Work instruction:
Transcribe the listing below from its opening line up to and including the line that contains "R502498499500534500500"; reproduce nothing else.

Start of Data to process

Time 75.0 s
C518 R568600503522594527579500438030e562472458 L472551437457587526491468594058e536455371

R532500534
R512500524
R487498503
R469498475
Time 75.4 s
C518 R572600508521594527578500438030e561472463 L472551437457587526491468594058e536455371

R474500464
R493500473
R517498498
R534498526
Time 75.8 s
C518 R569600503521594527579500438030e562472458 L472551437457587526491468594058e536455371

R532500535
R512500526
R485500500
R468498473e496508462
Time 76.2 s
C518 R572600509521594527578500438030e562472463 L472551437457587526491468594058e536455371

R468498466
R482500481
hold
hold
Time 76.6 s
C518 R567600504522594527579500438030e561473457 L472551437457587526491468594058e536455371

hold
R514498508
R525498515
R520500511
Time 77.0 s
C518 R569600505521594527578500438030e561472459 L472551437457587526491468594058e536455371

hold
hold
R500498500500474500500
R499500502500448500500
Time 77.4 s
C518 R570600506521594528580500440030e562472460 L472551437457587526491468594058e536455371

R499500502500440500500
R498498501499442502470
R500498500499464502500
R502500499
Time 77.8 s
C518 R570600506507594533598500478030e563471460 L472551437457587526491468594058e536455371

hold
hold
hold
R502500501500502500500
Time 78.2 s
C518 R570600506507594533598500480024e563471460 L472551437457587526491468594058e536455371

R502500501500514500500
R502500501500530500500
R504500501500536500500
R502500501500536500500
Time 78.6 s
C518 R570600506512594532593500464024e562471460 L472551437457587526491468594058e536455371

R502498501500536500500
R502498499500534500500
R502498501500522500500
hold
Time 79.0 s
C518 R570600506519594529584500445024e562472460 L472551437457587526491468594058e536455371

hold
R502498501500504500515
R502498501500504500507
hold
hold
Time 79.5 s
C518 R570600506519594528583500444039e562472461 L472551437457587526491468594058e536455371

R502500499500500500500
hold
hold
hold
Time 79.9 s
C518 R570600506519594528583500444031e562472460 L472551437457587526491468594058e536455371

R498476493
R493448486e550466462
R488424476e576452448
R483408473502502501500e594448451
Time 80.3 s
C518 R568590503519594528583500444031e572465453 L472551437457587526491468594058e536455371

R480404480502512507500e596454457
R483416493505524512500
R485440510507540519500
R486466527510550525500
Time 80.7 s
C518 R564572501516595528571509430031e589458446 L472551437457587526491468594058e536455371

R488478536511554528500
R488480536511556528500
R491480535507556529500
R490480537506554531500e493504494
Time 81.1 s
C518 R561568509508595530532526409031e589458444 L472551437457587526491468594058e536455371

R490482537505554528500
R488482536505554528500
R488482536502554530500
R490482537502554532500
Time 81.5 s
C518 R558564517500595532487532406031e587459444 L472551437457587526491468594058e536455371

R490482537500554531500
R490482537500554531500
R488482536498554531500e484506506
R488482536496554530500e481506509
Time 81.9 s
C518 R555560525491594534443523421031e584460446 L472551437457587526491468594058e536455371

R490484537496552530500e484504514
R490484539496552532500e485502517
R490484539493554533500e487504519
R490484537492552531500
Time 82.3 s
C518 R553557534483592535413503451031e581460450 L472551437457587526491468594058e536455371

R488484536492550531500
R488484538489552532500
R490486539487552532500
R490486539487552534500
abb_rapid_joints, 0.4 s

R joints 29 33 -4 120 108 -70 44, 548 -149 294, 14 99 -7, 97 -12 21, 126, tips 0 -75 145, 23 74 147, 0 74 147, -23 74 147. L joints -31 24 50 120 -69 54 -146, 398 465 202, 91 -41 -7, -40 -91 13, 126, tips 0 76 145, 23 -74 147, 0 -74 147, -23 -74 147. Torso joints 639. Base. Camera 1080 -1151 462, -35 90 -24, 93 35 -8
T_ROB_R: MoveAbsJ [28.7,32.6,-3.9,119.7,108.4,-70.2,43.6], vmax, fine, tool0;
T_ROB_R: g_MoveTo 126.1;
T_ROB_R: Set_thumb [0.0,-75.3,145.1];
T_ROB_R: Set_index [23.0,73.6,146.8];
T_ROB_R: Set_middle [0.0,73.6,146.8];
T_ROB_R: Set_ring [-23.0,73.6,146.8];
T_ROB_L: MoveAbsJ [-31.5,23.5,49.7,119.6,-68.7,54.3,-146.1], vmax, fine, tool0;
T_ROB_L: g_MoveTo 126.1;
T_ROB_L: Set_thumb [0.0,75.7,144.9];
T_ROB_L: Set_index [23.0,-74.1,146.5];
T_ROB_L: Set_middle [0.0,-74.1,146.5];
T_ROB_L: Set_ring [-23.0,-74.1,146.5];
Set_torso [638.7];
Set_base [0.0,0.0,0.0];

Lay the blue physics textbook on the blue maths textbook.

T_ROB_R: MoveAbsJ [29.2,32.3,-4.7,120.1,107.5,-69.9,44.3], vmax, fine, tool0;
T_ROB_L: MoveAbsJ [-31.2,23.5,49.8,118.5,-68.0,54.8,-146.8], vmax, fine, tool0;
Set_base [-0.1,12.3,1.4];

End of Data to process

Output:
Time 75.0 s
C518 R568600503522594527579500438030e562472458 L472551437457587526491468594058e536455371

R532500534
R512500524
R487498503
R469498475
Time 75.4 s
C518 R572600508521594527578500438030e561472463 L472551437457587526491468594058e536455371

R474500464
R493500473
R517498498
R534498526
Time 75.8 s
C518 R569600503521594527579500438030e562472458 L472551437457587526491468594058e536455371

R532500535
R512500526
R485500500
R468498473e496508462
Time 76.2 s
C518 R572600509521594527578500438030e562472463 L472551437457587526491468594058e536455371

R468498466
R482500481
hold
hold
Time 76.6 s
C518 R567600504522594527579500438030e561473457 L472551437457587526491468594058e536455371

hold
R514498508
R525498515
R520500511
Time 77.0 s
C518 R569600505521594527578500438030e561472459 L472551437457587526491468594058e536455371

hold
hold
R500498500500474500500
R499500502500448500500
Time 77.4 s
C518 R570600506521594528580500440030e562472460 L472551437457587526491468594058e536455371

R499500502500440500500
R498498501499442502470
R500498500499464502500
R502500499
Time 77.8 s
C518 R570600506507594533598500478030e563471460 L472551437457587526491468594058e536455371

hold
hold
hold
R502500501500502500500
Time 78.2 s
C518 R570600506507594533598500480024e563471460 L472551437457587526491468594058e536455371

R502500501500514500500
R502500501500530500500
R504500501500536500500
R502500501500536500500
Time 78.6 s
C518 R570600506512594532593500464024e562471460 L472551437457587526491468594058e536455371

R502498501500536500500
R502498499500534500500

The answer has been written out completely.